In the wake of President Donald Trump's first announcement of the "Muslim Ban", Signer declared Charlottesville a "capital of the resistance" to Trump's administration. He held a rally bringing together leaders including Khizr Khan, as well as local faith and University leaders, to declare opposition to religious intolerance and to propose support for immigrants and refugees. Signer helped create Welcoming Greater Charlottesville, and Council later enacted Signer's proposal to allocate $10,000 to the Legal Aid Justice Center to represent immigrants and helped create Welcoming Greater Charlottesville.

Signer created a Mayor's Advisory Council on Innovation and Technology to link stakeholders in the Charlottesville technology sector. The Council enacted Signer's proposal to double Charlottesville's spending on affordable housing, expanded the technology tax credit from five to seven years, increased public school investment by $2 million, and enacted protections for historic neighborhoods.

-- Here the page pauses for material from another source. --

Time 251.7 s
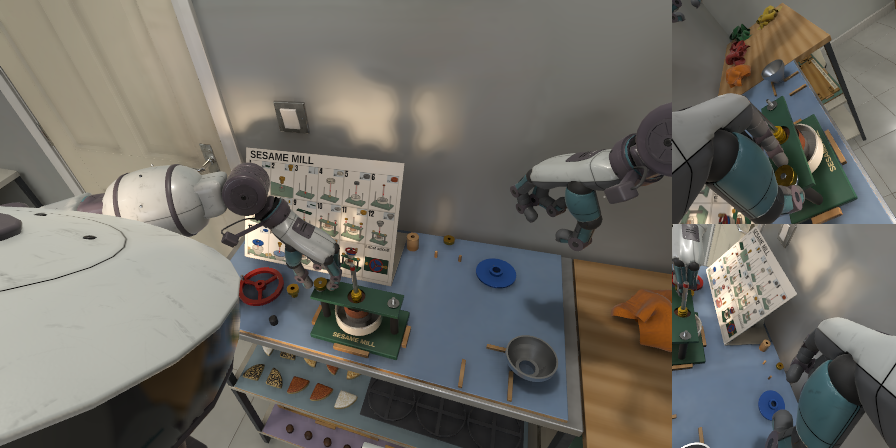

During Signer's tenure, the city council also created an Open Data policy, and required agencies to register voters to vote online.

In the wake of the violent "Unite the Right" event of August 2017, the city, under Signer's tenure, collaborated with Georgetown University's Institute for Constitutional Advocacy and Protection to successfully sue over a dozen paramilitary groups under a provision of the Virginia Constitution to prevent them from entering the city again.

During Signer's tenure as mayor, Charlottesville was named by Entrepreneur as the #4 City in the U.S. for entrepreneurship.

==Awards and recognitions==
Signer received the annual Levenson Family Defender of Democracy Award from the Anti-Defamation League in 2017. He is a member of the 2017 Class of Aspen Institute Rodel Fellows. He was recognized by Forward Magazine in its "Forward 50" 2017 list of the 50 most influential Jewish leaders in America. In 2018, he received the annual "Distinguished Alumnus" Award from the University of California Alumni Club of Washington, D.C. In 2019, he was given the Courage in Political Leadership Award by the American Society for Yad Vashem, the Rob DeBree and David O'Malley Award for Community Response to Hatred Award from the Matthew Shepard Foundation, and the Jerold L. Solovy Freedom Award from the Anti-Defamation League Midwest.

==Personal life==
Signer lives in Northern Virginia with his wife and their twin sons.